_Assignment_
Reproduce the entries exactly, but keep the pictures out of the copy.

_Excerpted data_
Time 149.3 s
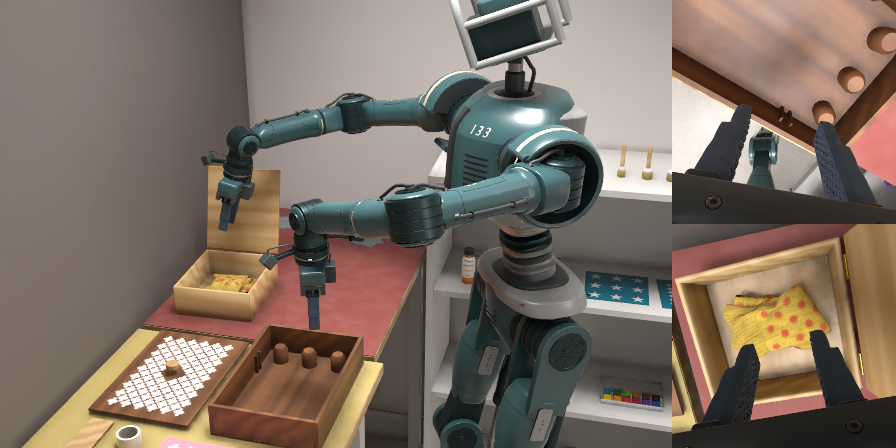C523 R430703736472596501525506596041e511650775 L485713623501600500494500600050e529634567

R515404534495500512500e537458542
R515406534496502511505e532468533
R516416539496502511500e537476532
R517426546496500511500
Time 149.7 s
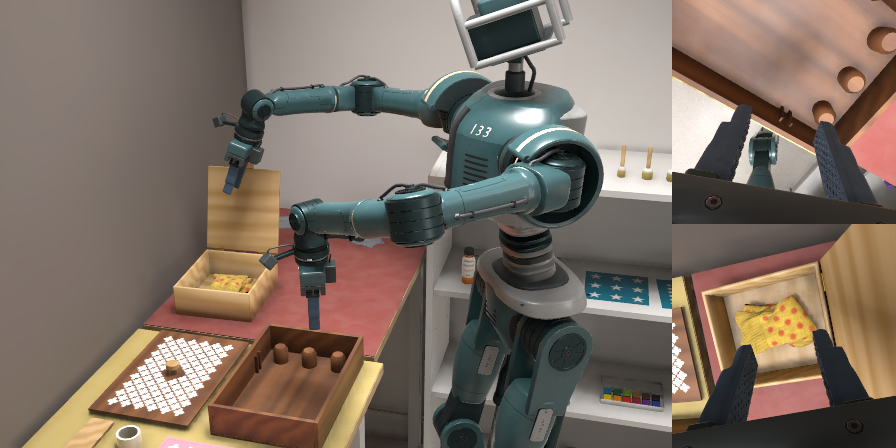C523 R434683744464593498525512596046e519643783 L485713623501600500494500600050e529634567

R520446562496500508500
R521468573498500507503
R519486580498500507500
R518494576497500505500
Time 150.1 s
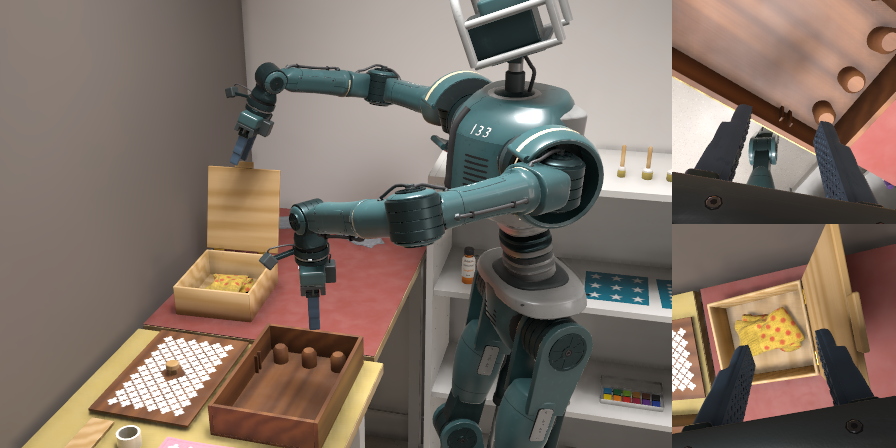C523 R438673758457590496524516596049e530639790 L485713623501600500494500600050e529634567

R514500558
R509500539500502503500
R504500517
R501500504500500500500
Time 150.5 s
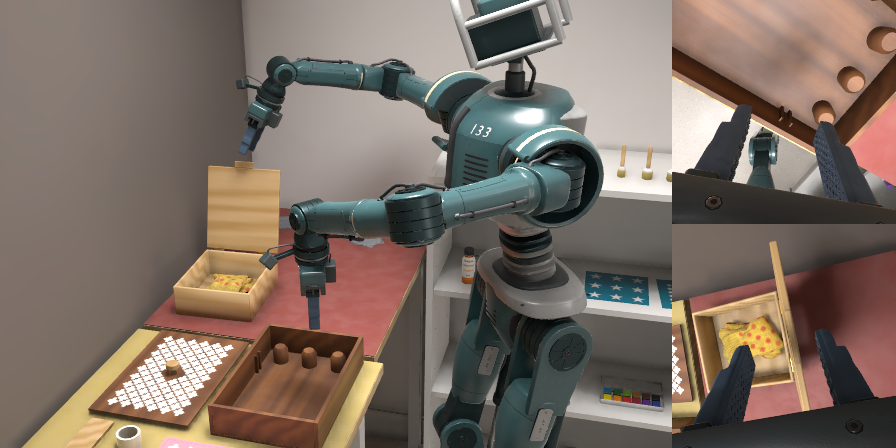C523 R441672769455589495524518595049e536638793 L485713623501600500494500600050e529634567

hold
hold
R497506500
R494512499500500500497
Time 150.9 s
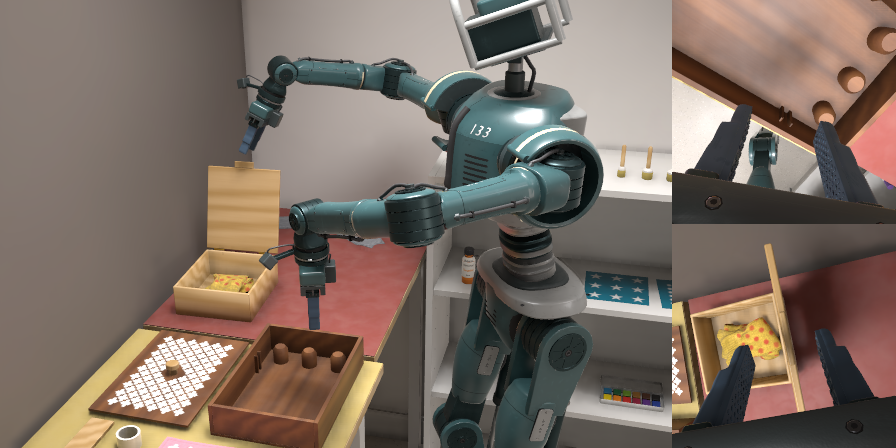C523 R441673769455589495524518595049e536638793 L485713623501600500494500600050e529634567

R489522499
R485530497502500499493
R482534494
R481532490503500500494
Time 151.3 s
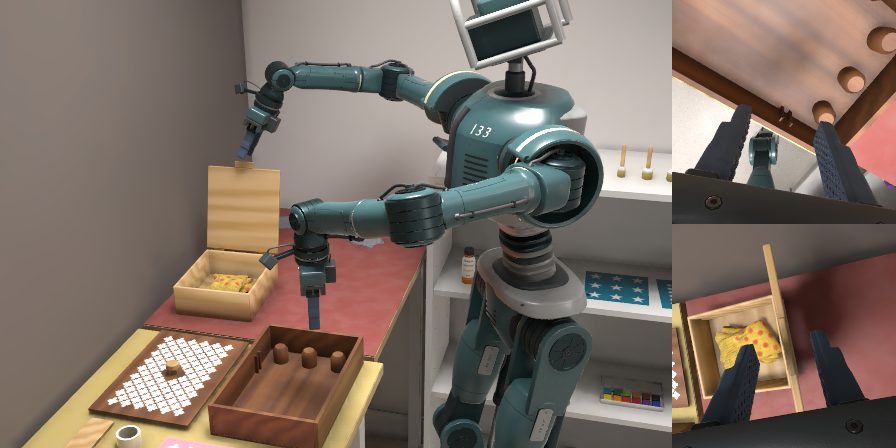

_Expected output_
Time 149.3 s
C523 R430703736472596501525506596041e511650775 L485713623501600500494500600050e529634567

R515404534495500512500e537458542
R515406534496502511505e532468533
R516416539496502511500e537476532
R517426546496500511500
Time 149.7 s
C523 R434683744464593498525512596046e519643783 L485713623501600500494500600050e529634567

R520446562496500508500
R521468573498500507503
R519486580498500507500
R518494576497500505500
Time 150.1 s
C523 R438673758457590496524516596049e530639790 L485713623501600500494500600050e529634567

R514500558
R509500539500502503500
R504500517
R501500504500500500500
Time 150.5 s
C523 R441672769455589495524518595049e536638793 L485713623501600500494500600050e529634567

hold
hold
R497506500
R494512499500500500497
Time 150.9 s
C523 R441673769455589495524518595049e536638793 L485713623501600500494500600050e529634567

R489522499
R485530497502500499493
R482534494
R481532490503500500494
Time 151.3 s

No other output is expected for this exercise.